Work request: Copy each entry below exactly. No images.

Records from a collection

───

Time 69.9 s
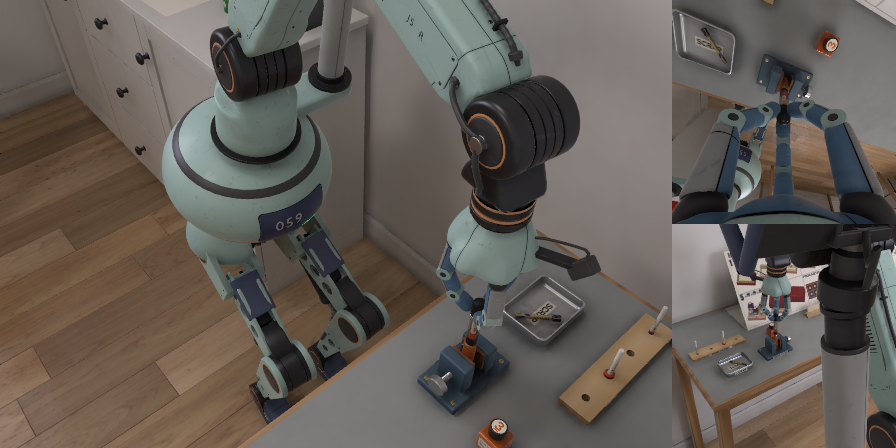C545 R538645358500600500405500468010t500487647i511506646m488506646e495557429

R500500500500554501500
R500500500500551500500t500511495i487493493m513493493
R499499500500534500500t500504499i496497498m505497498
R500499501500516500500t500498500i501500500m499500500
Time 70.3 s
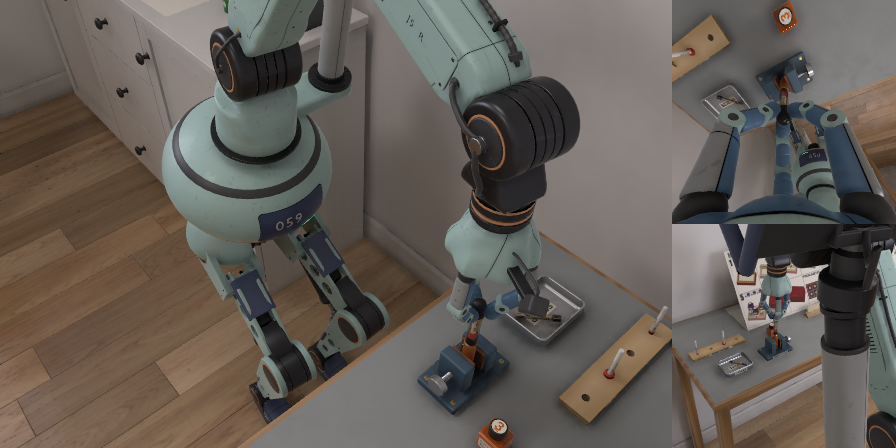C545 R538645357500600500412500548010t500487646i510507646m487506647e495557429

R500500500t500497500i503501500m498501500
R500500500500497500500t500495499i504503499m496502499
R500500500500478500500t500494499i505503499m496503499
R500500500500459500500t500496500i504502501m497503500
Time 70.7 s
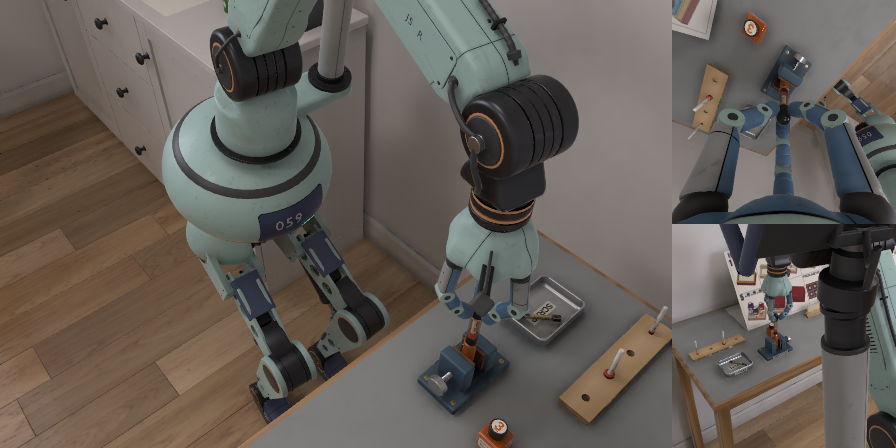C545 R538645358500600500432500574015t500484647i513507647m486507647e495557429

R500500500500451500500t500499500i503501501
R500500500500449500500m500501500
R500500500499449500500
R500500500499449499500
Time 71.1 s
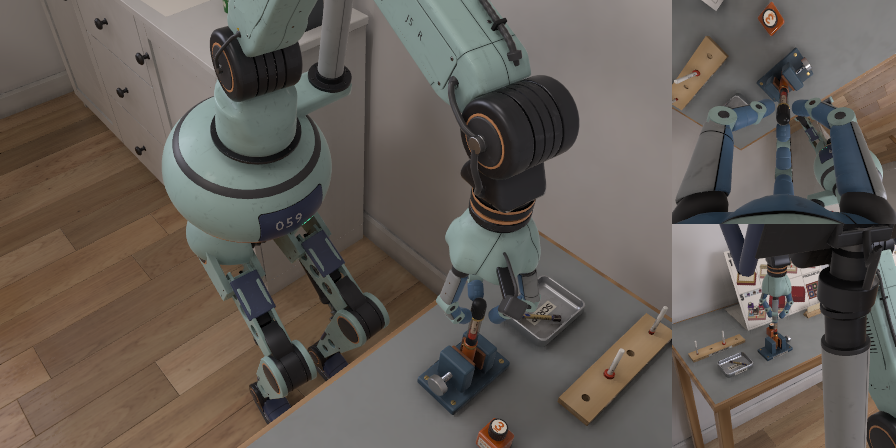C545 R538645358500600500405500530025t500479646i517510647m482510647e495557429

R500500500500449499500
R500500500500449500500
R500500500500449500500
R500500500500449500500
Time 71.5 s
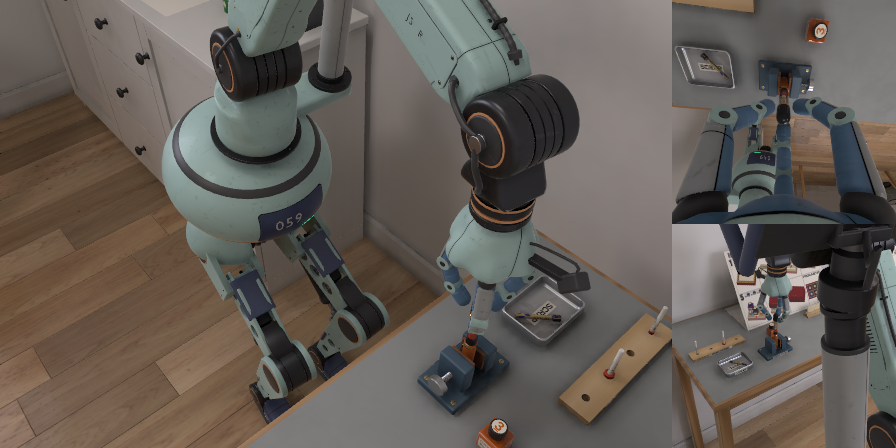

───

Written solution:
Time 69.9 s
C545 R538645358500600500405500468010t500487647i511506646m488506646e495557429

R500500500500554501500
R500500500500551500500t500511495i487493493m513493493
R499499500500534500500t500504499i496497498m505497498
R500499501500516500500t500498500i501500500m499500500
Time 70.3 s
C545 R538645357500600500412500548010t500487646i510507646m487506647e495557429

R500500500t500497500i503501500m498501500
R500500500500497500500t500495499i504503499m496502499
R500500500500478500500t500494499i505503499m496503499
R500500500500459500500t500496500i504502501m497503500
Time 70.7 s
C545 R538645358500600500432500574015t500484647i513507647m486507647e495557429

R500500500500451500500t500499500i503501501
R500500500500449500500m500501500
R500500500499449500500
R500500500499449499500
Time 71.1 s
C545 R538645358500600500405500530025t500479646i517510647m482510647e495557429

R500500500500449499500
R500500500500449500500
R500500500500449500500
R500500500500449500500
Time 71.5 s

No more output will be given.